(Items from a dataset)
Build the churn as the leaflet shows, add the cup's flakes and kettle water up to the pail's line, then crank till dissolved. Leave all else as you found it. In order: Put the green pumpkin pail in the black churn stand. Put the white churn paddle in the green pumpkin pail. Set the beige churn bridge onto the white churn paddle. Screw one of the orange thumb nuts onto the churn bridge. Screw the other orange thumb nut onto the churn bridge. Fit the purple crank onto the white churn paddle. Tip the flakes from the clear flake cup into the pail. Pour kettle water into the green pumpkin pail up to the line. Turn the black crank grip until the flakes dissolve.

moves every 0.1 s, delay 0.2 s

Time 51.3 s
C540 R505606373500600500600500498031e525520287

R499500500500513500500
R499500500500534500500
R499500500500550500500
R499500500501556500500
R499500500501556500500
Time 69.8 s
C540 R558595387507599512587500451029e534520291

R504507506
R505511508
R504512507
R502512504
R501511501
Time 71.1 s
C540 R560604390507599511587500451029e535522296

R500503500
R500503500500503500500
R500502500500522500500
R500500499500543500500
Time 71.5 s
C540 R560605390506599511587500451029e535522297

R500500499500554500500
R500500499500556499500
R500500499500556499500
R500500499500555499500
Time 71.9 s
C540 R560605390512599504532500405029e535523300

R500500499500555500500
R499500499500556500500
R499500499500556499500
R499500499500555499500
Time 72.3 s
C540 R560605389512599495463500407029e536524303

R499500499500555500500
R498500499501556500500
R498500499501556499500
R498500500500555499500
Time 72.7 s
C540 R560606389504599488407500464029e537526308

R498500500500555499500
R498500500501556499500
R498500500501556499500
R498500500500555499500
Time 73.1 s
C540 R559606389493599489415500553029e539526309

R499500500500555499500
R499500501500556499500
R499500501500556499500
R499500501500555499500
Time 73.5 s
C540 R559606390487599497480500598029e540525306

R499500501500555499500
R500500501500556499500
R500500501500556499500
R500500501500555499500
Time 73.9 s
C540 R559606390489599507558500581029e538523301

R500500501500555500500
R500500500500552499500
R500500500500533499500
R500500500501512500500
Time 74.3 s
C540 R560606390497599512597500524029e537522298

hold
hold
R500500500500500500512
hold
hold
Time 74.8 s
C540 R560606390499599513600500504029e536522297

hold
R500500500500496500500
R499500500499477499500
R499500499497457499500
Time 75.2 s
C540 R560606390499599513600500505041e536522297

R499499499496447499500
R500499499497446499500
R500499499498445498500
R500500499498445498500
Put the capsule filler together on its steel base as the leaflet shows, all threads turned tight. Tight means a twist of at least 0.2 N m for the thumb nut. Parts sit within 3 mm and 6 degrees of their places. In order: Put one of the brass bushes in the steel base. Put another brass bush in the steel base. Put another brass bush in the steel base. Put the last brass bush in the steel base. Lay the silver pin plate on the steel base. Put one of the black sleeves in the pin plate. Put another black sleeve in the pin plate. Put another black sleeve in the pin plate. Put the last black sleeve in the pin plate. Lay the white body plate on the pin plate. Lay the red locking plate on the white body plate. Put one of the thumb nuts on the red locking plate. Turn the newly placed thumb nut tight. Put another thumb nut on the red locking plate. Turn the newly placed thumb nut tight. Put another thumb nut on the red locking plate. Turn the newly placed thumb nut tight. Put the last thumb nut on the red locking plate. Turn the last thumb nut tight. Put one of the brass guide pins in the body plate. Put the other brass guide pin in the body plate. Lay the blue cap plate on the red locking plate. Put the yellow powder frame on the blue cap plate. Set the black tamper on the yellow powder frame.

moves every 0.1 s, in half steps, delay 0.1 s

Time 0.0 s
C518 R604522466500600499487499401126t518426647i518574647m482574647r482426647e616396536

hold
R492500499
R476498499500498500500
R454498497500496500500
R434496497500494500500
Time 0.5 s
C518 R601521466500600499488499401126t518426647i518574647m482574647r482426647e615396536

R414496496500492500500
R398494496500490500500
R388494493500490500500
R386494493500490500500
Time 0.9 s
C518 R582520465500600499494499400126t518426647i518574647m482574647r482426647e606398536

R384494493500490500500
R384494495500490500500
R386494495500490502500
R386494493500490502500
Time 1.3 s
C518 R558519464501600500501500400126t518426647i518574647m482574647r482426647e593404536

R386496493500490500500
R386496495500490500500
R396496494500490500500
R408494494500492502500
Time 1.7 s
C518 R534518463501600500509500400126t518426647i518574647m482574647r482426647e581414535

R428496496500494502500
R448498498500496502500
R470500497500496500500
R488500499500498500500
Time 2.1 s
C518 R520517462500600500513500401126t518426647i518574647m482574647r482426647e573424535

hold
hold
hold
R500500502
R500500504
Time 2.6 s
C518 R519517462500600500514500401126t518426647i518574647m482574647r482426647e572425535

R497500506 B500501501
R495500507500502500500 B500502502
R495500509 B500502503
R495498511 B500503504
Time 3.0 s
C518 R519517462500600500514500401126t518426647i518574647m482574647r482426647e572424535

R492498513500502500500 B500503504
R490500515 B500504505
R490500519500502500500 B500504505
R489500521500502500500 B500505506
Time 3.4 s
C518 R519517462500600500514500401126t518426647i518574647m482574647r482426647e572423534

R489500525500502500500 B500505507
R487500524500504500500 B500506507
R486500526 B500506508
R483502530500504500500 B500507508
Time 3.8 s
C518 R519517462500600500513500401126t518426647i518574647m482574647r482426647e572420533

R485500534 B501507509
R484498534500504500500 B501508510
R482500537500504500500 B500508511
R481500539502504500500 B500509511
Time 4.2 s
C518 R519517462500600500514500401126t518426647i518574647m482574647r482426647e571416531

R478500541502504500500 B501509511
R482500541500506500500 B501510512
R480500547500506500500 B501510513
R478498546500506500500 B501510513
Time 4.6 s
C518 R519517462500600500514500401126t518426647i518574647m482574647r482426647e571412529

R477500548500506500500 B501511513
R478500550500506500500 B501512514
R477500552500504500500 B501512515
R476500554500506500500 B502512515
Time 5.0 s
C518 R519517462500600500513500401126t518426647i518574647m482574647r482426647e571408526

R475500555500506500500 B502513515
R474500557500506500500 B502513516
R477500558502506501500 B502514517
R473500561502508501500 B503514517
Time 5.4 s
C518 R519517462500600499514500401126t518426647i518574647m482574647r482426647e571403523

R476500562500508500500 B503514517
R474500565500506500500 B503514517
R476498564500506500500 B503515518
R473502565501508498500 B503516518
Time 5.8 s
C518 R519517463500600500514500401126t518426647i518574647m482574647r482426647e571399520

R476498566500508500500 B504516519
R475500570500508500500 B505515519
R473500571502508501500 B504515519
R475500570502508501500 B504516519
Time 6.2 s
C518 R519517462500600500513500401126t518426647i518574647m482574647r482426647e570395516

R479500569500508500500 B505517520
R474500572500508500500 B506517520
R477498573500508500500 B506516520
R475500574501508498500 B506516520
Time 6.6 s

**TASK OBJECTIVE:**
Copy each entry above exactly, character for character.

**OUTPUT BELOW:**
Build the churn as the leaflet shows, add the cup's flakes and kettle water up to the pail's line, then crank till dissolved. Leave all else as you found it. In order: Put the green pumpkin pail in the black churn stand. Put the white churn paddle in the green pumpkin pail. Set the beige churn bridge onto the white churn paddle. Screw one of the orange thumb nuts onto the churn bridge. Screw the other orange thumb nut onto the churn bridge. Fit the purple crank onto the white churn paddle. Tip the flakes from the clear flake cup into the pail. Pour kettle water into the green pumpkin pail up to the line. Turn the black crank grip until the flakes dissolve.

moves every 0.1 s, delay 0.2 s

Time 51.3 s
C540 R505606373500600500600500498031e525520287

R499500500500513500500
R499500500500534500500
R499500500500550500500
R499500500501556500500
R499500500501556500500
Time 69.8 s
C540 R558595387507599512587500451029e534520291

R504507506
R505511508
R504512507
R502512504
R501511501
Time 71.1 s
C540 R560604390507599511587500451029e535522296

R500503500
R500503500500503500500
R500502500500522500500
R500500499500543500500
Time 71.5 s
C540 R560605390506599511587500451029e535522297

R500500499500554500500
R500500499500556499500
R500500499500556499500
R500500499500555499500
Time 71.9 s
C540 R560605390512599504532500405029e535523300

R500500499500555500500
R499500499500556500500
R499500499500556499500
R499500499500555499500
Time 72.3 s
C540 R560605389512599495463500407029e536524303

R499500499500555500500
R498500499501556500500
R498500499501556499500
R498500500500555499500
Time 72.7 s
C540 R560606389504599488407500464029e537526308

R498500500500555499500
R498500500501556499500
R498500500501556499500
R498500500500555499500
Time 73.1 s
C540 R559606389493599489415500553029e539526309

R499500500500555499500
R499500501500556499500
R499500501500556499500
R499500501500555499500
Time 73.5 s
C540 R559606390487599497480500598029e540525306

R499500501500555499500
R500500501500556499500
R500500501500556499500
R500500501500555499500
Time 73.9 s
C540 R559606390489599507558500581029e538523301

R500500501500555500500
R500500500500552499500
R500500500500533499500
R500500500501512500500
Time 74.3 s
C540 R560606390497599512597500524029e537522298

hold
hold
R500500500500500500512
hold
hold
Time 74.8 s
C540 R560606390499599513600500504029e536522297

hold
R500500500500496500500
R499500500499477499500
R499500499497457499500
Time 75.2 s
C540 R560606390499599513600500505041e536522297

R499499499496447499500
R500499499497446499500
R500499499498445498500
R500500499498445498500
Put the capsule filler together on its steel base as the leaflet shows, all threads turned tight. Tight means a twist of at least 0.2 N m for the thumb nut. Parts sit within 3 mm and 6 degrees of their places. In order: Put one of the brass bushes in the steel base. Put another brass bush in the steel base. Put another brass bush in the steel base. Put the last brass bush in the steel base. Lay the silver pin plate on the steel base. Put one of the black sleeves in the pin plate. Put another black sleeve in the pin plate. Put another black sleeve in the pin plate. Put the last black sleeve in the pin plate. Lay the white body plate on the pin plate. Lay the red locking plate on the white body plate. Put one of the thumb nuts on the red locking plate. Turn the newly placed thumb nut tight. Put another thumb nut on the red locking plate. Turn the newly placed thumb nut tight. Put another thumb nut on the red locking plate. Turn the newly placed thumb nut tight. Put the last thumb nut on the red locking plate. Turn the last thumb nut tight. Put one of the brass guide pins in the body plate. Put the other brass guide pin in the body plate. Lay the blue cap plate on the red locking plate. Put the yellow powder frame on the blue cap plate. Set the black tamper on the yellow powder frame.

moves every 0.1 s, in half steps, delay 0.1 s

Time 0.0 s
C518 R604522466500600499487499401126t518426647i518574647m482574647r482426647e616396536

hold
R492500499
R476498499500498500500
R454498497500496500500
R434496497500494500500
Time 0.5 s
C518 R601521466500600499488499401126t518426647i518574647m482574647r482426647e615396536

R414496496500492500500
R398494496500490500500
R388494493500490500500
R386494493500490500500
Time 0.9 s
C518 R582520465500600499494499400126t518426647i518574647m482574647r482426647e606398536

R384494493500490500500
R384494495500490500500
R386494495500490502500
R386494493500490502500
Time 1.3 s
C518 R558519464501600500501500400126t518426647i518574647m482574647r482426647e593404536

R386496493500490500500
R386496495500490500500
R396496494500490500500
R408494494500492502500
Time 1.7 s
C518 R534518463501600500509500400126t518426647i518574647m482574647r482426647e581414535

R428496496500494502500
R448498498500496502500
R470500497500496500500
R488500499500498500500
Time 2.1 s
C518 R520517462500600500513500401126t518426647i518574647m482574647r482426647e573424535

hold
hold
hold
R500500502
R500500504
Time 2.6 s
C518 R519517462500600500514500401126t518426647i518574647m482574647r482426647e572425535

R497500506 B500501501
R495500507500502500500 B500502502
R495500509 B500502503
R495498511 B500503504
Time 3.0 s
C518 R519517462500600500514500401126t518426647i518574647m482574647r482426647e572424535

R492498513500502500500 B500503504
R490500515 B500504505
R490500519500502500500 B500504505
R489500521500502500500 B500505506
Time 3.4 s
C518 R519517462500600500514500401126t518426647i518574647m482574647r482426647e572423534

R489500525500502500500 B500505507
R487500524500504500500 B500506507
R486500526 B500506508
R483502530500504500500 B500507508
Time 3.8 s
C518 R519517462500600500513500401126t518426647i518574647m482574647r482426647e572420533

R485500534 B501507509
R484498534500504500500 B501508510
R482500537500504500500 B500508511
R481500539502504500500 B500509511
Time 4.2 s
C518 R519517462500600500514500401126t518426647i518574647m482574647r482426647e571416531

R478500541502504500500 B501509511
R482500541500506500500 B501510512
R480500547500506500500 B501510513
R478498546500506500500 B501510513
Time 4.6 s
C518 R519517462500600500514500401126t518426647i518574647m482574647r482426647e571412529

R477500548500506500500 B501511513
R478500550500506500500 B501512514
R477500552500504500500 B501512515
R476500554500506500500 B502512515
Time 5.0 s
C518 R519517462500600500513500401126t518426647i518574647m482574647r482426647e571408526

R475500555500506500500 B502513515
R474500557500506500500 B502513516
R477500558502506501500 B502514517
R473500561502508501500 B503514517
Time 5.4 s
C518 R519517462500600499514500401126t518426647i518574647m482574647r482426647e571403523

R476500562500508500500 B503514517
R474500565500506500500 B503514517
R476498564500506500500 B503515518
R473502565501508498500 B503516518
Time 5.8 s
C518 R519517463500600500514500401126t518426647i518574647m482574647r482426647e571399520

R476498566500508500500 B504516519
R475500570500508500500 B505515519
R473500571502508501500 B504515519
R475500570502508501500 B504516519
Time 6.2 s
C518 R519517462500600500513500401126t518426647i518574647m482574647r482426647e570395516

R479500569500508500500 B505517520
R474500572500508500500 B506517520
R477498573500508500500 B506516520
R475500574501508498500 B506516520
Time 6.6 s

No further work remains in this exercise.